If the disclaimer is important to you for some reason, please see chapter one. No further mention of it will occur.

Edited 5/15/2020


Beautiful Moon

Error Assessment

Mistakes had degrees, and those assigned values could be charted like any of the sales data her father dealt with and forced upon her for practice. She could make fancy pie charts and scatterplots out of them, calculate the outliers and what decisions skewed her data, and would occasionally omit whatever might make the resulting graph look unpleasant if she felt it were necessary.

She had a long list of mistakes of varying degrees, from accepting a stupid tree-climbing dare as a seven-year-old (and earning a broken arm when she inevitably fell), to telling the wrong person about a mistake in a presentation (and losing her father that company's contract). The ones she assigned a higher value to were much less likely to occur a second or third time, and lower value ones often warranted repeating just to confirm their overall weight, though they usually remained within a particular range.

Every once in a while, though, some action she took caused her to throw out her entire categorical system and start from scratch.

Jumping into a magical well, for instance.

Roughly fifteen minutes ago according to her watch when she had last caught a glimpse of it, Mizuki had scrambled out of a well by climbing (and slipping) on vines along its walls, until she found herself staring at trees instead of the inside of a well house. The part of her that had held onto some kind of hope that she was at least wrong about her conclusions regarding a weird time-warping hole in the ground was blindsided by that moment. She vaguely remembered laughing, a pleased feeling from the white noise a backdrop to her very tense nerves.

Feudal Japan stretched out into the darkness, and she couldn't help but wander a little, marveling at the forest around her as the stars shone brighter than she had ever known they could even despite the waxing moon. Comforted by the ease of being able to enter the well, she lost herself to the world. The sensation of walking through an old forest was impossible to put words to. It was quiet save for the bugs that sang through the night and the brighter hums of white noise echoing from places she couldn't pinpoint. Without the noisy traffic and constant flow of people, it almost felt eerie.

When some terrifying creature with gruesome features for a face and a long tail for a body snaked silently around a tree, that eerie feeling coalesced into absolute terror.

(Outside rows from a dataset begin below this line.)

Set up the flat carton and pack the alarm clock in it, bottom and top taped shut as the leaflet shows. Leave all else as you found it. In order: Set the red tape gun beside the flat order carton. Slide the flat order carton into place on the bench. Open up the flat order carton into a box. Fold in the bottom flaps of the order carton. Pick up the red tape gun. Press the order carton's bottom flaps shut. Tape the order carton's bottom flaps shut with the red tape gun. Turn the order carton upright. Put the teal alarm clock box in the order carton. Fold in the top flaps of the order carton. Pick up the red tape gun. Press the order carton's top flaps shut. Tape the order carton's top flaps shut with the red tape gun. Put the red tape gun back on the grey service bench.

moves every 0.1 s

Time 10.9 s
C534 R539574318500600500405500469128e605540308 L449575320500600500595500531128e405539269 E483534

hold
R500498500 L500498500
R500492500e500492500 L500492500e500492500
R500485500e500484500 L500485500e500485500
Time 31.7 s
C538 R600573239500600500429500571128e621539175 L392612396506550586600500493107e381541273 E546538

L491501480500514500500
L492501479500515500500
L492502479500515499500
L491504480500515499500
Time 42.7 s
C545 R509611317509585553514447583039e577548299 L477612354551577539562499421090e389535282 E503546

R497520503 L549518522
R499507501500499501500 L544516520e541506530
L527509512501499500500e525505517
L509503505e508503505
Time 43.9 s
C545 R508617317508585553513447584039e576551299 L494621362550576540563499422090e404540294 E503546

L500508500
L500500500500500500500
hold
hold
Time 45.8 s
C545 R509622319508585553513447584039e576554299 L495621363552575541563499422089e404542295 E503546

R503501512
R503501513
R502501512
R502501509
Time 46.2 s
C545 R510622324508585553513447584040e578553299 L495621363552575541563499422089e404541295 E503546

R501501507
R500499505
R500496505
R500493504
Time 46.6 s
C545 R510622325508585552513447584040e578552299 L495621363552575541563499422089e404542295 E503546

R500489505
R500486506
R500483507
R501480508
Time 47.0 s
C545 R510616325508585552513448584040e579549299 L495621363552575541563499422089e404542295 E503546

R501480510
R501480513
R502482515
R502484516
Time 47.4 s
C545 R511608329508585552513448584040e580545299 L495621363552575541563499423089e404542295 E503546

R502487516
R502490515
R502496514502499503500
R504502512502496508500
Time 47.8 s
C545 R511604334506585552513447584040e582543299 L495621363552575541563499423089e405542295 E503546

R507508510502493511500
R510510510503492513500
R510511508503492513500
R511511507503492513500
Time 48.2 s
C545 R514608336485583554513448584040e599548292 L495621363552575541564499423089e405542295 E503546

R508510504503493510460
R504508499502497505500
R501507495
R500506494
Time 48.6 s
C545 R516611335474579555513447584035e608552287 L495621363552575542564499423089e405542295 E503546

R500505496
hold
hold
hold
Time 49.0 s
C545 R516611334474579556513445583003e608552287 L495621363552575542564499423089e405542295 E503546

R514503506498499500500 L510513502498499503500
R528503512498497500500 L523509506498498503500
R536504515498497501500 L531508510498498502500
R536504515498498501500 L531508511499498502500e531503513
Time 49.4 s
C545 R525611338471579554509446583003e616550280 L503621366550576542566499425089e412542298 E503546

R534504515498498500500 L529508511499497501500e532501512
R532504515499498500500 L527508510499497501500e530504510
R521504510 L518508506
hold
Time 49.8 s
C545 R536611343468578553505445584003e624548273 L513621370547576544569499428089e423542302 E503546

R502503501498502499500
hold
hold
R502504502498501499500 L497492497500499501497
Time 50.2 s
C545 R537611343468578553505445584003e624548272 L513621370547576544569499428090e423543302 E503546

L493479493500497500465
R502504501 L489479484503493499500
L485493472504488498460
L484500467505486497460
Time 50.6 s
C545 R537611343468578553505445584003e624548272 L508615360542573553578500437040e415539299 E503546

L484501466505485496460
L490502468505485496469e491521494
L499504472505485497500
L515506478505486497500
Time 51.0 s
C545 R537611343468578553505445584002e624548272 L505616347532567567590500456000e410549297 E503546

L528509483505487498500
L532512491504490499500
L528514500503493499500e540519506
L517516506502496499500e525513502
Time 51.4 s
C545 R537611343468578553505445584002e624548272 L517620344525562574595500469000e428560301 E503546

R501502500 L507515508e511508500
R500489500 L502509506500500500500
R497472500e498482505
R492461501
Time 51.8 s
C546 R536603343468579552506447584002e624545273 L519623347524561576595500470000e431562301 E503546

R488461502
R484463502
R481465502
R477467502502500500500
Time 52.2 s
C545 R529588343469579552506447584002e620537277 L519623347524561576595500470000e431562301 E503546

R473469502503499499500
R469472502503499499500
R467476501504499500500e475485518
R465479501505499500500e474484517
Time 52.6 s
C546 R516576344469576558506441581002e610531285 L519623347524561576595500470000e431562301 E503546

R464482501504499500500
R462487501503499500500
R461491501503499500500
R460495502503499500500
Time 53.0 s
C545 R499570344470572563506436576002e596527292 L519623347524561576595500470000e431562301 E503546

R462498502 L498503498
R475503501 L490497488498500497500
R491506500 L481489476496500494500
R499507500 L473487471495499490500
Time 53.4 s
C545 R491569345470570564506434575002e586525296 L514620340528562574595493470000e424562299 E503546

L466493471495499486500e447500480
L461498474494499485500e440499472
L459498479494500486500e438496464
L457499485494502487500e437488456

Jumping into the well was not some large, particular mistake that now took the spot at the top of her list (though it certainly found its way up there). Instead, a series of many small- and medium-sized mistakes were busy shredding her entire system in their efforts to reorganize themselves. Ignoring advice from the stars moved higher on the list, as did touching unknown objects to save unsuspecting strangers from vague punishments. Top of the list now was not taking the time to review the list of (suddenly very important) notes still secure in her back pocket, so that she might have been able to remember that something more than potential answers existed on the other side of the well.

She had completely failed to account for the fact that demons had made themselves a home on the impossible until today list, and while blaming the pendant and its effect on her mental state was easy to do, she'd had a clear enough head before leaving that she couldn't gift the fault to the object entirely. If she had slowed down, she would have likely allowed enough guilt to settle into her that she would have gone to the family to apologize and attempt to explain herself, which would have had better odds of a positive outcome than this. The girl she had met had at least seemed aware of weird and magical items.

Speaking of…

"Come on, do something!"

The pendant in her hand was glowing, but nothing was happening so far as she could tell beyond an echo of noises in her head, so she just kept running, trying to keep the chorus of the fear of death at bay and failing miserably. Aside from conveying feelings, the rock was otherwise useless. If it wasn't for the fact that it was what had led her into this mess of a situation in the first place, she would have tossed it.

Luckily for Mizuki, the thing chasing her wasn't very agile. It kept running into various branches in their shared path, like it hadn't seen the tree right in front of its face. If it hadn't been screeching about her being its next meal, she might have been laughing about the apparent lack of depth perception in its singular eye.

She wasn't a strong runner, and she knew this game of chase wasn't going to end well for her if it continued. Hiding was a better option. She just had to find somewhere-!

Her foot sank into the earth as she rounded a tree, and she barely contained a scream as the rest of her body followed into a collection of tangled roots too thin to support her weight. The ground had given way below them, creating a cavity large enough for something to hide. It was uncomfortably cramped, damp, and the fall hurt, but Mizuki took the gift she was given and hunkered down.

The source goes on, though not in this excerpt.